Hope for paraplegic and quadriplegic patients to walk again

By Mark Waghorn via SWNS

Spinal cord injuries have been repaired in mice by reviving latent stem cells.

They turned into neurons called astrocytes that 'tile' the central nervous system.

The breakthrough offers hope for paraplegic and quadriplegic patients to walk again.

Corresponding author Professor Caetano Reis e Sousa said: "We hope studying these cells will help build a more complete picture of the role different types of stem cells play in repairing damage - which could have important implications for regenerative medicine."

Approximately 5.4 million people in the USA are living with paralysis, according to a study from the Christopher & Dana Reeve Foundation.

Sticky scar tissue prevents recovery by acting like glue - leading to loss of movement below the site.

Stem cells are the body's master cells - capable of becoming any type of tissue or organ.

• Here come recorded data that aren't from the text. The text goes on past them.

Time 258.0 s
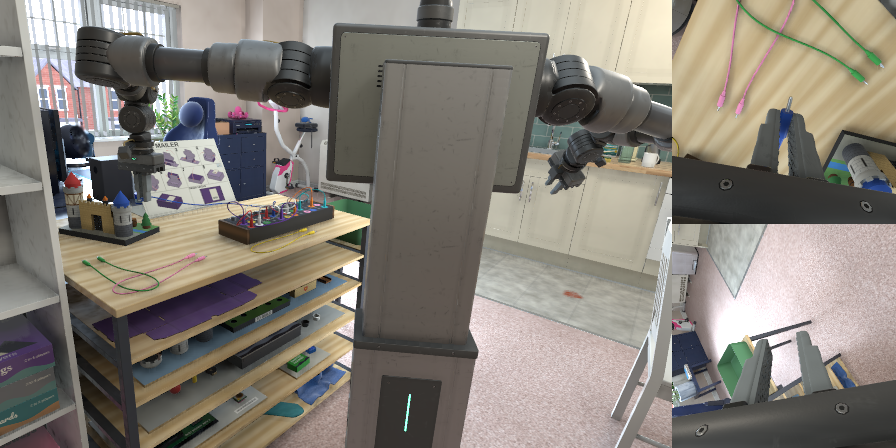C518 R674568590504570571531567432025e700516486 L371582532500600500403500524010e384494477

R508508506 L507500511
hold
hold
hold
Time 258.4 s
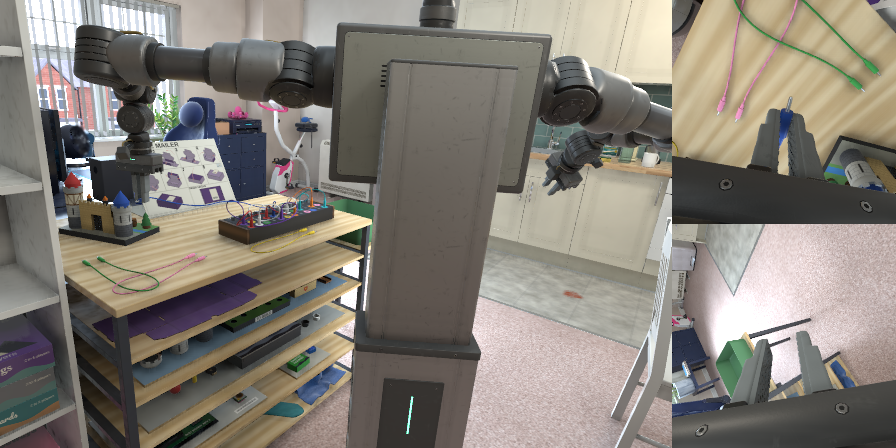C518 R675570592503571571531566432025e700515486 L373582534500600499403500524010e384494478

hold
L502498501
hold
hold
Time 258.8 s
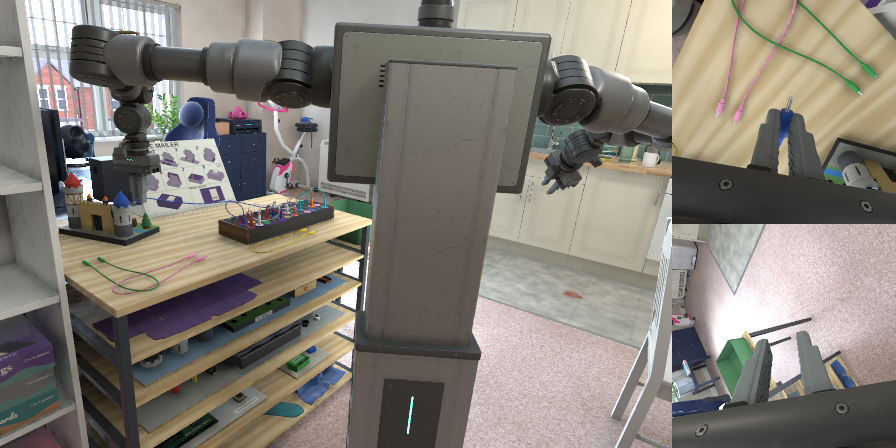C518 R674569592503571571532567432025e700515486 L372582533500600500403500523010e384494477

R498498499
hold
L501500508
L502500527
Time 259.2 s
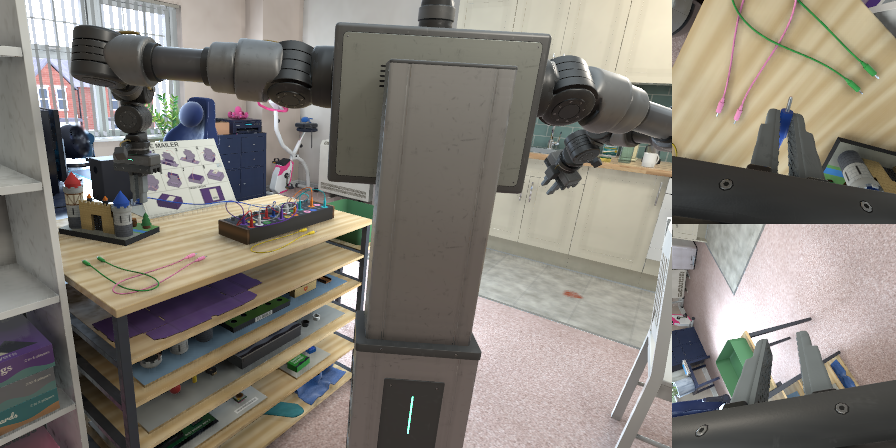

In the skin and intestine, for example, stem cells are constantly active. But 'latent stem cells' lie waiting for harm to occur before being triggered.

Prof Sousa and his team identified a group that responds to injury in the central nervous system of mice.

They are part of the ependymal cells that line the walls of compartments in the brain and spinal cord that hold cerebrospinal fluid.

The team at the Francis Crick Institute in London, UK, hopes that a similar type exists in humans - opening the door to a potential cure for brain and spinal cord injuries.

Co-corresponding author Dr. Bruno Frederico said: "While we don't know if these cells exist in humans, if they do, it would be interesting to see if they also default to becoming astrocytes rather than neurons in response to damage.

"This might help explain why the mammalian central nervous system does not have a strong ability to repair itself after injury."

The cells were identified serendipitously during experiments on lab rodents. A fluorescence tool was looking for immune cells called dendritic cells in the brain.

They share a protein with the latter - and arise from embryonic progenitor cells. The study found they stay still and waft small hairs on their surface to help the flow of cerebrospinal fluid.

But in injured mouse spinal cords they respond by dividing - migrating towards the damaged area and differentiating into astrocytes, one of the major cell types of the nervous system.

The team also looked at these cells in detail in the lab and found they demonstrated key hallmarks of stem cell behavior.

They divided continuously over a long period of time and were also able to differentiate into all three main cell types of the central nervous system - neurons, astrocytes, and oligodendrocytes.

Dr. Frederico said: "If we could find a way to overcome the barriers that are stopping the differentiation into neurons and oligodendrocytes after spinal cord injury, it could present a new avenue of therapies to treat spinal cord injuries."

Unlocking the potential of these cells could help the body produce new neurons which are responsible for receiving and sending key signals for movement after spinal injury.

Prof Sousa said: "There was uncertainty over whether ependymal cells can have neural stem cell capabilities, but this study underscores their potential."

The study, published in the journal Developmental Cell, offers hope for the hundreds of thousands of people worldwide who suffer a spinal cord injury each year.

Cells in some tissues and organs proliferate after damage as part of the healing process. This does not apply to the spinal cord – a key roadblock to recovery.

The spinal cord is the key junction for the constant stream of electrical signals between the brain and the rest of the body.

Once harmed, injuries tend to be permanent because nerve cells cannot regenerate themselves.

Communication is then halted, leading to paralysis, loss of sensation and sometimes life-threatening consequences such as an inability to control breathing or heart rate.

Complete recovery from a spinal cord injury would have far-reaching social and economic benefits for millions of people.